The idea that the maximum output of a system is very not often achieved when all of its components are at their individual maximum is already impossible to act on in a company (ie. it might be better to have some slackers), I can't see that happening with money directly involved.
Stories like this always assume that the benefits of things like automation are equally shared. As if because business A saves X amount of money doing Y, they will divide that money up by the whole of society and just cut us a check. However, as we've seen, automating BART would now be done by a private company who would pocket all the profits. Pretending that this theoretical world where LaNesse does her hobbies is great seems to miss the point that she will join the ever growing ranks of Americans living in poverty. I don't even understand how statements like that are taken seriously.

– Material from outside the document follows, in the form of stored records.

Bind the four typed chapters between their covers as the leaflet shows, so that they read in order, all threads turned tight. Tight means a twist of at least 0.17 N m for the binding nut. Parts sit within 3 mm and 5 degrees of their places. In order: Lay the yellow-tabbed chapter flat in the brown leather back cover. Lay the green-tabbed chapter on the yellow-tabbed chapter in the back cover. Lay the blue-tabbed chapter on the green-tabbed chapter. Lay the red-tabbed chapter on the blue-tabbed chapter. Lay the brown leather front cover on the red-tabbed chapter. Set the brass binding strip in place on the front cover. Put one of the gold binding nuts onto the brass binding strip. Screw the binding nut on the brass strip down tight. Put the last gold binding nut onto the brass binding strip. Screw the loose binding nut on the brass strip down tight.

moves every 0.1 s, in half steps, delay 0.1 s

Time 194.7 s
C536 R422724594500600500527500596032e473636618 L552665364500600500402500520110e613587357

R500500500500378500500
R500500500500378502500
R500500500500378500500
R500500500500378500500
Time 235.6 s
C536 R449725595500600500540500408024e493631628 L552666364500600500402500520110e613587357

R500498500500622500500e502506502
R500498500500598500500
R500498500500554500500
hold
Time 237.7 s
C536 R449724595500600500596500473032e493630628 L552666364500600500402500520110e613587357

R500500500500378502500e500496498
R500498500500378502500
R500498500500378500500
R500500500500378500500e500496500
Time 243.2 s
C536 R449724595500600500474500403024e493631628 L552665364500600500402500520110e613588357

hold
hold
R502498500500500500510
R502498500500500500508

Let alone distributing the benefits among mankind. For starters, you'd want the displaced ("obsoleted") workers to get a share of the benefits. You might ask why they deserve a share of the benefits when somebody else designed a system to replace their jobs... These are people who signed up for "risky" jobs, those which could be obsoleted within their working lifetimes. If we refuse to compensate them for that, we would face problems with people running away from any field which is "soon" to be automated, well before the jobs are actually automated. It's like asking them to hold the door open so someone could kick them out. To not compensate them (and hence ensure a smooth transition for everyone) would be tatamount to exploitation. It is interesting to note that a union of sorts will preserve employee interests in such a situation, by giving them bargaiing power.
The hardest part I noticed while reading was automating empathy and helping someone calm down when they are stressed out. The rest of her job could be done with better maps and UI design.
It's short-sighted to think that you have an understanding of a person's job after reading a tangentially related article and thinking about it for five minutes.
I don't think I do, I'm just going off what was written in the article. But I have also had simple jobs that could be automated with the right tools. Even software developers have to constantly stay on top of tools that automate the use of older or more complex tools.
Yeah, but then again there are services like Siri that do a phenomenal job at understanding complex user input. I don't think I've ever experienced Siri not understanding my intended query and then giving me a generalized response that has nothing to do what I asked for, so maybe people in roles like this woman's can be easily automated. It's probably trivial to encompass every function that she performs. Maybe a weekend project!
Well, they can if all you do is expect them to actually fly the plane. And even then, these autopilots make trivial mistakes if the get the wrong input data.
Human pilots make tons of non-trivial decisions that don't have anything to do with the actual maneuvering of the airplane, including where to land the airplane in an emergency. So again, the fallacy is believing that the job is a specific, well-defined task. When we have sentient computers that can process 3D vision, hearing, smell etc as well as a human and exceed humans in decision making, we can replace human pilots and expect the same performance.
The problem with the arguments of people like White are that they ignore the fundamental negative consequences of automation. When workers (lets call them the "proletariat") are displaced by automation, they don't see any of society's productivity gains - those benefits are instead captured and concentrated by a smaller and smaller set of owners/capitalists (lets call them "bourgeoisie").
Yes, everyone who's displaced is now free to pursue their "hobbies" but let's not forget that the IRS (rightly) defines hobbies as unprofitable activities. It's one thing to say that you should pursue your passion, but another thing to also not provide any method to ... you know, pay for stuff.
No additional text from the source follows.